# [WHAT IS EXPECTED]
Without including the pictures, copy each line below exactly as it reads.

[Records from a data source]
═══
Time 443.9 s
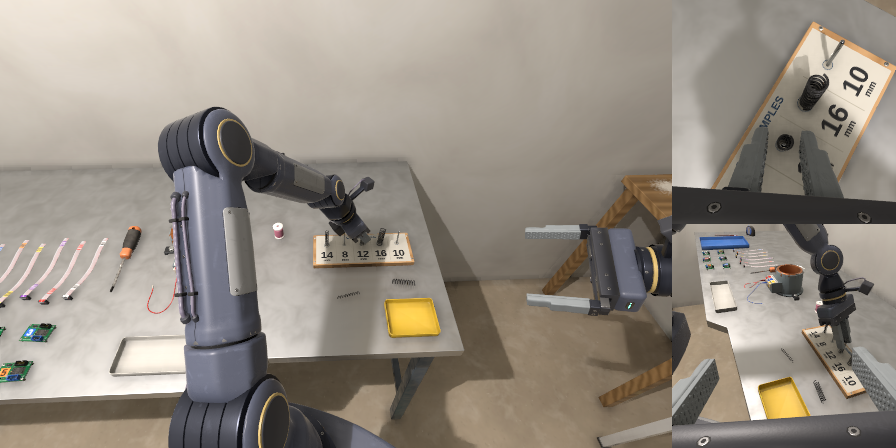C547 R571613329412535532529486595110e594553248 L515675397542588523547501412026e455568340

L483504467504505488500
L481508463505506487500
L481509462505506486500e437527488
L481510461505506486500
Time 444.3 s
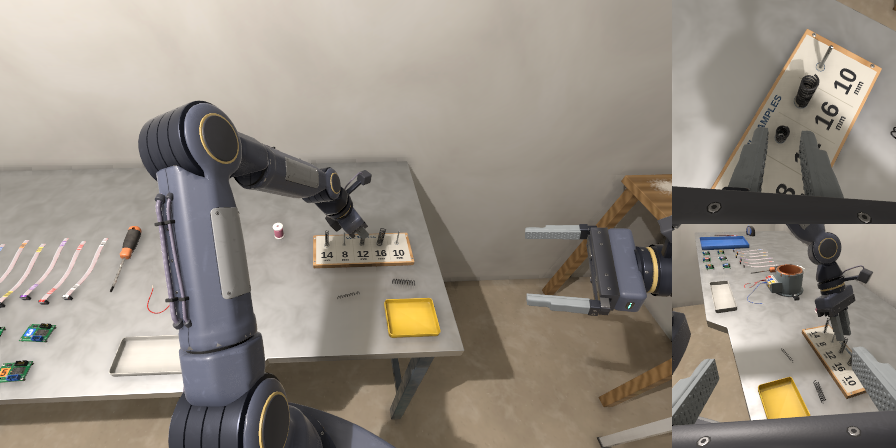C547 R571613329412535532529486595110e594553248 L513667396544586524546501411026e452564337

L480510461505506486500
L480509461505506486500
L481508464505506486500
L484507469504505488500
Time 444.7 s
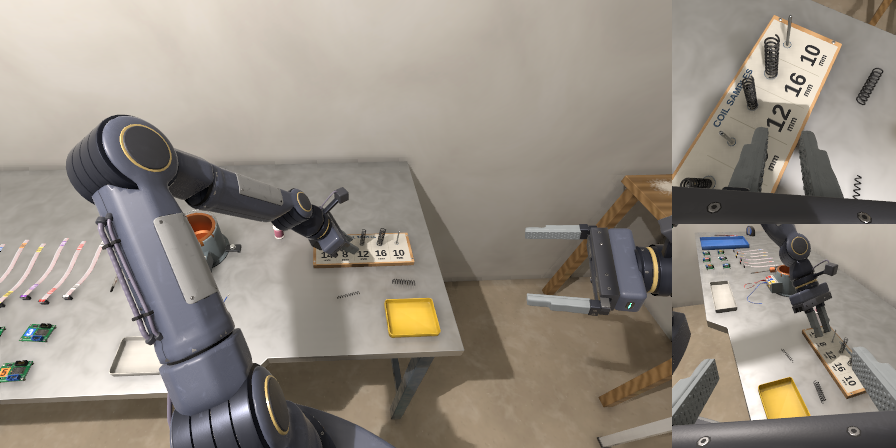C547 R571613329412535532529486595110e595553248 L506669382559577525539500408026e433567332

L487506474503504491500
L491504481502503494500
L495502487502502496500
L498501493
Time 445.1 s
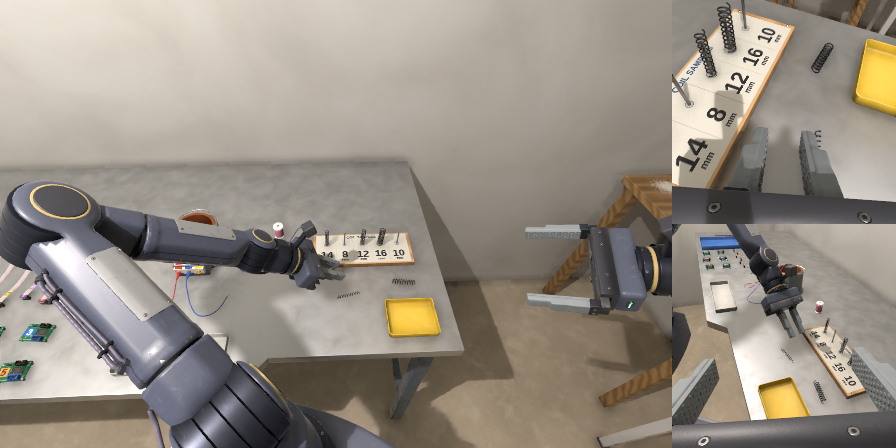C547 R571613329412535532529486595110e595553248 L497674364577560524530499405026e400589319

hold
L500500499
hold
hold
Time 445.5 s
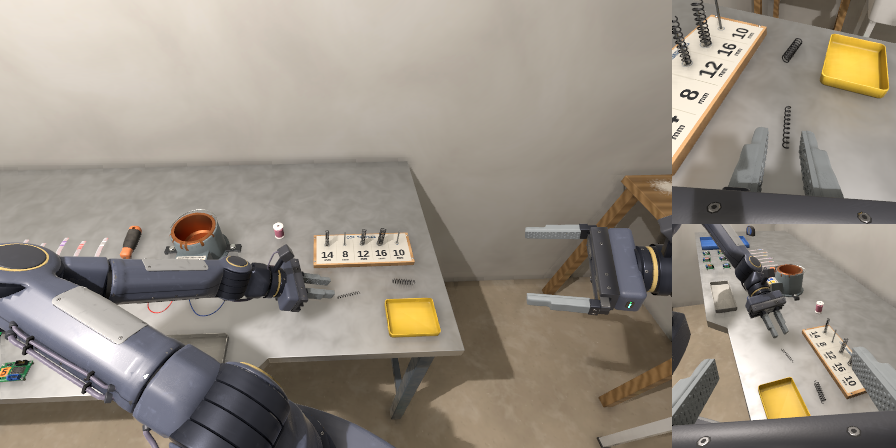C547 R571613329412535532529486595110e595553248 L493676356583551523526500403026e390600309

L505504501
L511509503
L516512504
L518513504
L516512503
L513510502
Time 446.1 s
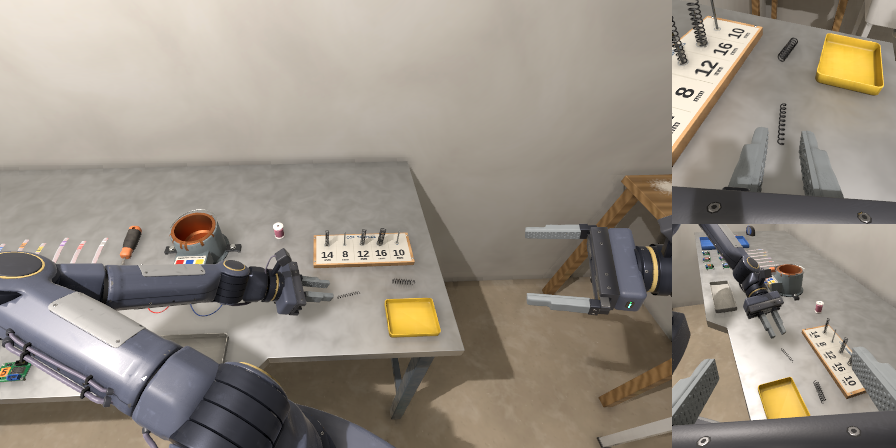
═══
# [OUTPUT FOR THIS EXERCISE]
Time 443.9 s
C547 R571613329412535532529486595110e594553248 L515675397542588523547501412026e455568340

L483504467504505488500
L481508463505506487500
L481509462505506486500e437527488
L481510461505506486500
Time 444.3 s
C547 R571613329412535532529486595110e594553248 L513667396544586524546501411026e452564337

L480510461505506486500
L480509461505506486500
L481508464505506486500
L484507469504505488500
Time 444.7 s
C547 R571613329412535532529486595110e595553248 L506669382559577525539500408026e433567332

L487506474503504491500
L491504481502503494500
L495502487502502496500
L498501493
Time 445.1 s
C547 R571613329412535532529486595110e595553248 L497674364577560524530499405026e400589319

hold
L500500499
hold
hold
Time 445.5 s
C547 R571613329412535532529486595110e595553248 L493676356583551523526500403026e390600309

L505504501
L511509503
L516512504
L518513504
L516512503
L513510502
Time 446.1 s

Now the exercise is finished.